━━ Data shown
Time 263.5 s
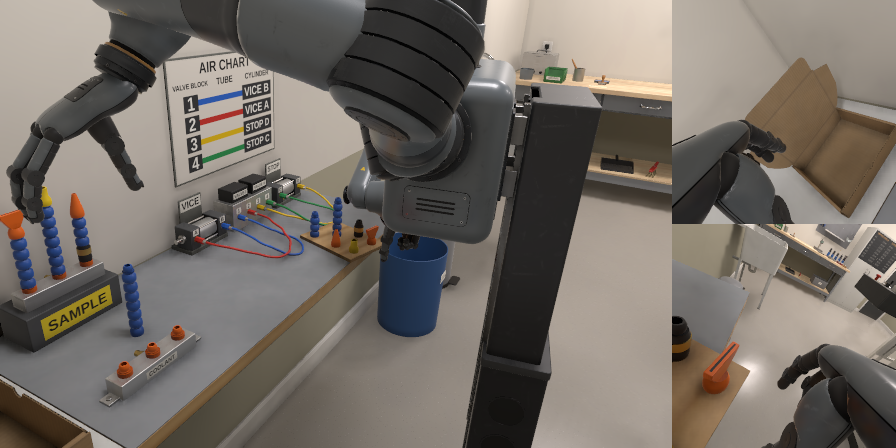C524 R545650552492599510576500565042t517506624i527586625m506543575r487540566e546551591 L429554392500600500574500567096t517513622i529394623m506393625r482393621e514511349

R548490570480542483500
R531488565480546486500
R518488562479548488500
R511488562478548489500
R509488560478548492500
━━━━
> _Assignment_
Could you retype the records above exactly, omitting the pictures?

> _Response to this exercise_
Time 263.5 s
C524 R545650552492599510576500565042t517506624i527586625m506543575r487540566e546551591 L429554392500600500574500567096t517513622i529394623m506393625r482393621e514511349

R548490570480542483500
R531488565480546486500
R518488562479548488500
R511488562478548489500
R509488560478548492500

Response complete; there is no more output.